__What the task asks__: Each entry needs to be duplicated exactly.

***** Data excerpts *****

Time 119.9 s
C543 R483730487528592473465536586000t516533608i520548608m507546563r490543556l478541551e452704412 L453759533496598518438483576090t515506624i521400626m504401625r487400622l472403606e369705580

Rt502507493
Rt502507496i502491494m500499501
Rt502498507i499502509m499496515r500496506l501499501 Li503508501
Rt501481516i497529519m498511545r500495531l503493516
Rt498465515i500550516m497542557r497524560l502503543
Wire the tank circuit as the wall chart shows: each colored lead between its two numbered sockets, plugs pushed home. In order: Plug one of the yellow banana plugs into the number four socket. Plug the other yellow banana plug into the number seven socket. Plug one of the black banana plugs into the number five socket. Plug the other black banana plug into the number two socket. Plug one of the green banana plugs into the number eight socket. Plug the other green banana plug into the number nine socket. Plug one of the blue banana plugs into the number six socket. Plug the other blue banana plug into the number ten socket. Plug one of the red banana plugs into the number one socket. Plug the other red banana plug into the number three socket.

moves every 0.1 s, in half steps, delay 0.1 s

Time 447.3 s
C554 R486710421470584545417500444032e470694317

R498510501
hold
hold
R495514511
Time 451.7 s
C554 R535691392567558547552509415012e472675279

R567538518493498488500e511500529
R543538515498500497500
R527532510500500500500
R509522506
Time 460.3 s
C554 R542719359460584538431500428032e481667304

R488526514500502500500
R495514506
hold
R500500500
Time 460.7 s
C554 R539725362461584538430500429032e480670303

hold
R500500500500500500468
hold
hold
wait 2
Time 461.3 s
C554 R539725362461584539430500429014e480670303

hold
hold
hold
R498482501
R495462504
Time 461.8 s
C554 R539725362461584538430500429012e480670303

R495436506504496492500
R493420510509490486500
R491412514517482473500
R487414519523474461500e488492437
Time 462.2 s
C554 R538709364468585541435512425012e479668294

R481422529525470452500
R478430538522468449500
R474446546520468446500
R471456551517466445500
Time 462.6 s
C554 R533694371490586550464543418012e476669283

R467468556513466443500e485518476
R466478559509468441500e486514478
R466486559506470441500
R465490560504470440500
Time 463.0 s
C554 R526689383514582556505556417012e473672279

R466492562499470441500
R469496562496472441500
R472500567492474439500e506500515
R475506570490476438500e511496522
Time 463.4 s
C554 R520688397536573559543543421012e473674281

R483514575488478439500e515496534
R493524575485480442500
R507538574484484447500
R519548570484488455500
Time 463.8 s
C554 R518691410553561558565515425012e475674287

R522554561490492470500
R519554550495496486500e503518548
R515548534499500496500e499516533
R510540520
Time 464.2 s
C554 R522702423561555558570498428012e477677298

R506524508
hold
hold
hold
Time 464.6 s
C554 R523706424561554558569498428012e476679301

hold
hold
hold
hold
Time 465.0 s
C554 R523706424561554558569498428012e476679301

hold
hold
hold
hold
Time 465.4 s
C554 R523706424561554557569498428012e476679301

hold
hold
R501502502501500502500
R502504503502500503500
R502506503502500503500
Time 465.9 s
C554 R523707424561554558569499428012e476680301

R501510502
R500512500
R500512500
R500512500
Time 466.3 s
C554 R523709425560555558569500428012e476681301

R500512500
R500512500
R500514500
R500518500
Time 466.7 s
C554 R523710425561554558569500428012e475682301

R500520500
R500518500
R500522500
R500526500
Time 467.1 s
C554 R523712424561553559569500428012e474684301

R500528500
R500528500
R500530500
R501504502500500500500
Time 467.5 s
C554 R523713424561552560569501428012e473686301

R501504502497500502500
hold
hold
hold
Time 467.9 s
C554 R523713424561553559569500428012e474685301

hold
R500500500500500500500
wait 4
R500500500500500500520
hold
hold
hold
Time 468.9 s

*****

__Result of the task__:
Time 119.9 s
C543 R483730487528592473465536586000t516533608i520548608m507546563r490543556l478541551e452704412 L453759533496598518438483576090t515506624i521400626m504401625r487400622l472403606e369705580

Rt502507493
Rt502507496i502491494m500499501
Rt502498507i499502509m499496515r500496506l501499501 Li503508501
Rt501481516i497529519m498511545r500495531l503493516
Rt498465515i500550516m497542557r497524560l502503543
Wire the tank circuit as the wall chart shows: each colored lead between its two numbered sockets, plugs pushed home. In order: Plug one of the yellow banana plugs into the number four socket. Plug the other yellow banana plug into the number seven socket. Plug one of the black banana plugs into the number five socket. Plug the other black banana plug into the number two socket. Plug one of the green banana plugs into the number eight socket. Plug the other green banana plug into the number nine socket. Plug one of the blue banana plugs into the number six socket. Plug the other blue banana plug into the number ten socket. Plug one of the red banana plugs into the number one socket. Plug the other red banana plug into the number three socket.

moves every 0.1 s, in half steps, delay 0.1 s

Time 447.3 s
C554 R486710421470584545417500444032e470694317

R498510501
hold
hold
R495514511
Time 451.7 s
C554 R535691392567558547552509415012e472675279

R567538518493498488500e511500529
R543538515498500497500
R527532510500500500500
R509522506
Time 460.3 s
C554 R542719359460584538431500428032e481667304

R488526514500502500500
R495514506
hold
R500500500
Time 460.7 s
C554 R539725362461584538430500429032e480670303

hold
R500500500500500500468
hold
hold
wait 2
Time 461.3 s
C554 R539725362461584539430500429014e480670303

hold
hold
hold
R498482501
R495462504
Time 461.8 s
C554 R539725362461584538430500429012e480670303

R495436506504496492500
R493420510509490486500
R491412514517482473500
R487414519523474461500e488492437
Time 462.2 s
C554 R538709364468585541435512425012e479668294

R481422529525470452500
R478430538522468449500
R474446546520468446500
R471456551517466445500
Time 462.6 s
C554 R533694371490586550464543418012e476669283

R467468556513466443500e485518476
R466478559509468441500e486514478
R466486559506470441500
R465490560504470440500
Time 463.0 s
C554 R526689383514582556505556417012e473672279

R466492562499470441500
R469496562496472441500
R472500567492474439500e506500515
R475506570490476438500e511496522
Time 463.4 s
C554 R520688397536573559543543421012e473674281

R483514575488478439500e515496534
R493524575485480442500
R507538574484484447500
R519548570484488455500
Time 463.8 s
C554 R518691410553561558565515425012e475674287

R522554561490492470500
R519554550495496486500e503518548
R515548534499500496500e499516533
R510540520
Time 464.2 s
C554 R522702423561555558570498428012e477677298

R506524508
hold
hold
hold
Time 464.6 s
C554 R523706424561554558569498428012e476679301

hold
hold
hold
hold
Time 465.0 s
C554 R523706424561554558569498428012e476679301

hold
hold
hold
hold
Time 465.4 s
C554 R523706424561554557569498428012e476679301

hold
hold
R501502502501500502500
R502504503502500503500
R502506503502500503500
Time 465.9 s
C554 R523707424561554558569499428012e476680301

R501510502
R500512500
R500512500
R500512500
Time 466.3 s
C554 R523709425560555558569500428012e476681301

R500512500
R500512500
R500514500
R500518500
Time 466.7 s
C554 R523710425561554558569500428012e475682301

R500520500
R500518500
R500522500
R500526500
Time 467.1 s
C554 R523712424561553559569500428012e474684301

R500528500
R500528500
R500530500
R501504502500500500500
Time 467.5 s
C554 R523713424561552560569501428012e473686301

R501504502497500502500
hold
hold
hold
Time 467.9 s
C554 R523713424561553559569500428012e474685301

hold
R500500500500500500500
wait 4
R500500500500500500520
hold
hold
hold
Time 468.9 s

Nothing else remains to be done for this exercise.